Pitch, Power and Airspeed

An understanding of the relationship between pitch attitude, power applied, and resultant airspeed is very important to control the vertical position of the aircraft. While roll and yaw can be controlled by the yoke and rudder, and are closely related, the vertical component is somewhat more complicated. A change in one component does not make an instantaneous change in the other, since time and inertia are involved. If you add or reduce power, the change in resultant airspeed is slow and delayed. The same thing is true if you change pitch attitude. The resultant
airspeed change is slow and gradual.

In level flight, airspeed is controlled by power alone. More power equals faster and less power equates to slower, at least over most of the speed range. Airplanes typically fly at about 65% to 75% of maximum sea level power, and as a result, cruise airspeed is usually within a very narrow range. Only under the extreme conditions of maximum range does the power setting and airspeed vary significantly. It is good to note here that the airspeed varies as the cube of the power. So, twice the power will result in an increase of only about 1.26 (Cube root of 2) times the airspeed. For example if 100 HP will result in 100 MPH, then 200 HP in the same aircraft will result in 126 MPH. The lesson here is that it is not normally efficient to add power to go faster. However, a small amount of surplus power from that required for constant speed level flight will result in a climb, and similarly a small amount of deficient power will result in descent.
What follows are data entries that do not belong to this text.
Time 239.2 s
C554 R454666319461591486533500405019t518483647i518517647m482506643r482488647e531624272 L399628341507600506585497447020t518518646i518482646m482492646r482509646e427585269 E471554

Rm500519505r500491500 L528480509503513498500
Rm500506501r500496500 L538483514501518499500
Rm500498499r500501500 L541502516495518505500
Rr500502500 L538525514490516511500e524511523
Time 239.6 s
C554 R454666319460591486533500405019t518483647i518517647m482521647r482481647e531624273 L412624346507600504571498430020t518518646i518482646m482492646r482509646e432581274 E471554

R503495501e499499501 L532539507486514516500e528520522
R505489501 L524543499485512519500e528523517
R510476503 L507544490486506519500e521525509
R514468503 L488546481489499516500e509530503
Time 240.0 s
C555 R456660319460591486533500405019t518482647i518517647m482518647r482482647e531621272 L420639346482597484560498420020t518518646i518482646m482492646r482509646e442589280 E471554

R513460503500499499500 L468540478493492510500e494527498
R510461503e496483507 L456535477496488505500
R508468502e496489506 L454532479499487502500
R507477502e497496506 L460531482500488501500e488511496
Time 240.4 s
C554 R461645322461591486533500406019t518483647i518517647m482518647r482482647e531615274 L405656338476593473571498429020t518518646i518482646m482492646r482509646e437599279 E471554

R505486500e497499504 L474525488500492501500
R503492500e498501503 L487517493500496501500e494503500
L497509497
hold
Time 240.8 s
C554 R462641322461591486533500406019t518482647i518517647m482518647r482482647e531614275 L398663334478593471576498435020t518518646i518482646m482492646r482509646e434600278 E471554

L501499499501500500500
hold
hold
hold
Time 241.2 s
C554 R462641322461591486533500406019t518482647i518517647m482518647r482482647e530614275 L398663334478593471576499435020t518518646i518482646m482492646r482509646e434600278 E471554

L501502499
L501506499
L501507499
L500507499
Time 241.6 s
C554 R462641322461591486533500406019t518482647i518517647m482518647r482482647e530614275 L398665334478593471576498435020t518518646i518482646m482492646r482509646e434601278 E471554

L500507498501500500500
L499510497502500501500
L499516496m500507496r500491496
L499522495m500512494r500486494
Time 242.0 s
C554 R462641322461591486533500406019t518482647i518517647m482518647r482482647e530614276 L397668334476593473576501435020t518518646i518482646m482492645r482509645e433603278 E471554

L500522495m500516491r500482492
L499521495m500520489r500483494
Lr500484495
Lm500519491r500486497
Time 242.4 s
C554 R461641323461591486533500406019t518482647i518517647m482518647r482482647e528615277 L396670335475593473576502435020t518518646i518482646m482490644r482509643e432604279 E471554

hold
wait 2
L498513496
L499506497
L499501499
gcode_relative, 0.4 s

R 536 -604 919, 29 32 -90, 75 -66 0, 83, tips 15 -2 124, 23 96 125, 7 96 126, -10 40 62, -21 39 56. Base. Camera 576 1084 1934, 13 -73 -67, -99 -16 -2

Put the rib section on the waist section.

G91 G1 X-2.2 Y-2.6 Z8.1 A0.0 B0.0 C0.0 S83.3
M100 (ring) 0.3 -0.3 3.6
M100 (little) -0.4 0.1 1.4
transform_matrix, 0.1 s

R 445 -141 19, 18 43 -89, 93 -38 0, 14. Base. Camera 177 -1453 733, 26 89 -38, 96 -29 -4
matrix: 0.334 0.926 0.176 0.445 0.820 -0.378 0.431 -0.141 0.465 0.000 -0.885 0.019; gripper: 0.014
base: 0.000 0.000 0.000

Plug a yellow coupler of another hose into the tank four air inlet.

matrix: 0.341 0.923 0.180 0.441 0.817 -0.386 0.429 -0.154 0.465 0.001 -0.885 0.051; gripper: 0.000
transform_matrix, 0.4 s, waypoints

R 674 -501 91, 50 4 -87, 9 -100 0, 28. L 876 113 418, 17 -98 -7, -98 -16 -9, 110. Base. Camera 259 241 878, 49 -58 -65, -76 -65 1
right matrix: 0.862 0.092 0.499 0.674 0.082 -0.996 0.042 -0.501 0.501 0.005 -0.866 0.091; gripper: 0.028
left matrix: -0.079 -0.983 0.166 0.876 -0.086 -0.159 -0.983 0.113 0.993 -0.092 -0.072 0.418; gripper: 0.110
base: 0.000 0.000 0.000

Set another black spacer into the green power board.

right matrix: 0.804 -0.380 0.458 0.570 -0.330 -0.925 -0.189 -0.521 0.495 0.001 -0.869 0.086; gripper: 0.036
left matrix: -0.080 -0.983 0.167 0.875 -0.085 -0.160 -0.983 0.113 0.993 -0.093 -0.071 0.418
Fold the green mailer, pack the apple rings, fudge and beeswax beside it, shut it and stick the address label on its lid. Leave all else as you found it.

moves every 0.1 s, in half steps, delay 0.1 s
If we add power from stabilized level flight, the first reaction by the aircraft is to increase airspeed. Note, that is NO force that will directly result in a climb. However, the increase in speed will now cause the aircraft to be “out of trim” and the result will be a climb. What is important to note is that the increase in airspeed is almost immediate, but the climb is only a “result” of that increase, and is much delayed from the addition of power. Thus for small changes in altitude (turbulence) it is better to use pitch ONLY rather than power to make a correction. POWER should then be used to maintain a desired average airspeed.

Normally when in a climb, airspeed is somewhat important because the aircraft has only one speed where it climb the fastest. This speed is called best rate of climb or Vy. Of course, normally when climbing, it is best to use maximum power, so in this case speed is controlled entirely by pitch attitude. Also we do not have a prescribed vertical path to follow, and we only have one power choice. We just accept the vertical path that results from our choice of airspeed. The BEST technique is to establish a pitch attitude that you THINK is correct, and hold it long enough (15+ seconds?) such that the airspeed stabilizes and is constant. Then if it is not correct, make a small
change in attitude and hold it again. ”Chasing” the airspeed indicator will result in wild excursions of pitch and lack of controllability. When power is reduced again for level flight, the climb continues for a while (without pitch input) until the airspeed decays such that it will now overcompensate. Since climb airspeed is typically less than cruise airspeed, climb (Maximum) power should be used until reaching the target cruise airspeed. Again we use power to control airspeed, not altitude.

During an en route descent, speed is not normally critical unless you are close to the red line (maximum permitted speed), but when on approach to land, it becomes quite important. If you go too slow you fall out of the sky (That hurts!), or if you are going too fast you are in danger of flying past the airport. So, maintaining a particular airspeed is primary. There are two ways to control the speed on approach: One, by varying the “glide path” you can control speed, and two, by varying power, as in level flight. However, in many cases, as on an ILS approach, the glide path is specified and we need to follow it. Depending on the conditions and circumstances in visual conditions, it is common to use both together since the glide path can be adjusted.

It also depends on the drag of the airplane. The more drag the airplane has, the more power is used to control airspeed, and pitch is used to maintain glide path or to “point the aircraft” at the runway threshold. This is one reason flaps are installed on most modern aircraft. A high drag airplane loses airspeed very quickly from a pitch up change, and gains airspeed very slowly from a pitch down change. Since low speed is far more dangerous than high speed, it is usually recommended that when the aircraft has high drag (i.e. with full flaps), that the glide path be controlled by the pitch and the airspeed be controlled by power. In both cases, you need to keep in mind that a change in pitch or power will NOT make an immediate effect on speed, but rather you must wait for the change to stabilize, so again, do NOT “chase” the airspeed indicator or try to control the glide path with power changes.